La noticia de que en este fin de año se está concretando la construcción de la Nueva Capital Administrativa de Egipto, a 60 kilómetros de El Cairo, la actual, me ha hecho rememorar que varios países se han planteado el cambio de capital, bien sea creando una nueva o trasladándola a otra ya existente. Así se recuerda como el Imperio Ruso pasó de tener como sede central a San Petersburgo para transferirla a Moscú. Nuestro gran vecino Brasil tuvo primero como capital a Salvador y luego Río de Janeiro, que en 1960 cedió su lugar a Brasilia, durante el gobierno de Juscelino Kubitshek, construida en la meseta central y diseñada por el genial arquitecto Óscar Niemeyer. Brasilia estaba concebida como una ciudad utópica, en la que no habría diferencias sociales.
Con frecuencia el traslado se debe a la necesidad de fortalecer la presencia estatal en territorios muy extensos y ubicar el centro de los poderes públicos en un sitio que no esté en un extremo geográfico sino en un lugar más o menos equidistante respecto a los puntos cardinales del país, que además sea más fácil de defender en caso de agresiones externas. También puede deberse a causas naturales como en el caso de Belice, cuya capital Belice City, a orillas del mar, afectada por un severo terremoto, fue sustituida por Belmopá, lejos de los huracanes y maremotos. En otras ocasiones responde al deseo de superar la macrocefalia de la capital que adquiere una proporción exagerada frente a las demás poblaciones, como sucede en Argentina, donde el gran Buenos Aires, con cerca de doce millones de habitantes opaca al resto de la nación. Allí el sur, la Patagonia, está casi vacío y hay un desequilibrio tan grande en materia demográfica que a mediados de la década del 80 del siglo XX el presidente del momento, Raúl Alfonsín, propuso que el país fuera regido desde Viedma, pueblo de cerca de 60000 mil habitantes ubicado a 1000 kilómetros al sur, donde comienza la Patagonia. Su consigna era “al sur, al mar, al frío”, como reflejo del anhelo de incorporar al cuerpo nacional los vastos territorios australes, como se ha dicho, casi despoblados.
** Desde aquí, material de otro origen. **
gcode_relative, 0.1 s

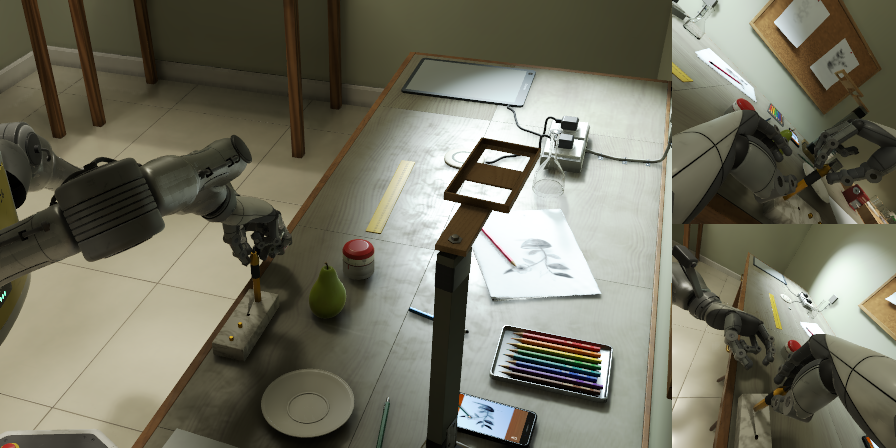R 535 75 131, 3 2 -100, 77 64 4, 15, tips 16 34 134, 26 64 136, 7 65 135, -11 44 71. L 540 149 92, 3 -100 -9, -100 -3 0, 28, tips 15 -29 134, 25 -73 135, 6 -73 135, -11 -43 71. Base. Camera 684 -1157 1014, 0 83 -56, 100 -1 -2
Las dificultades políticas del gobierno y la resistencia de la alta burocracia a dejar las comodidades de la gran urbe hicieron inviable el proyecto y Viedma es apenas recordada como el lugar que iba a ser la nueva capital argentina. Algunos nostálgicos la visitan de vez en cuando, entre ellos quien esto escribe, que recaló en el sitio hacia 2006, movido por la curiosidad histórica. Al encontrar que al norte está Carmen de Patagones y al sur la propia Viedma, separadas (o unidas) por el río Negro, me alegré de no haber atendido el consejo de un amigo que a pesar de provenir de un confín aún más meridional, trató de disuadirme de viajar diciendo que el sitio no tenía ningún interés y que se trataba simplemente de dos villorrios a lado y lado de un río. Encontré belleza en la modestia de las dos localidades, en la serenidad de las aguas de la corriente fluvial y en la austeridad del paisaje patagónico, de un tono ocre, apenas salpicado de pequeños retazos de verdor alrededor de las franjas ribereñas y en las calles arboladas.
Desde la invasión española Colombia ha tenido siempre a Bogotá como sede de los poderes nacionales y nunca se ha promovido su traslado ni la creación de una capital nueva. Su peso demográfico, político y económico se impone sin discusión, a lo que se une su ubicación casi central desde el punto de vista geográfico. De paso digamos que el punto donde confluyen norte, sur, oriente y occidente está situado en Puerto López, en el departamento del Meta y es conocido como Altos de Menegua.
Solamente hace un poco más de tres décadas se propuso por parte del entonces jefe de estado, Belisario Betancur, un presidente poeta y por ende algo romántico, no como capital sino la que se llamó “Ciudad del Futuro”, Marandúa, en las llanuras del Vichada, con cierto sabor a Brasilia, como lugar de promisión y de vida nueva. El nombre significa en lengua indígena “el mensajero que trae buenas noticias desde la selva” representaba el sueño de localidad ecológica, autosostenible y amigable con la naturaleza, una especie de versión en grande de Gaviotas, el centro experimental de agricultura tropical impulsado por Paolo Lugari, también en la planicie vichadense.
Esa utopía no tuvo ni de lejos la suerte de la capital carioca y hoy es apenas un recuerdo y allí solamente queda una base aérea, como muestra de que para la clase dominante colombiana pesa más lo militar que lo ambiental y lo social.
Aún no es tarde para materializar en las zonas escasamente pobladas los anhelos de una población mejor distribuida en el territorio, que viva en paz con la naturaleza y consigo misma.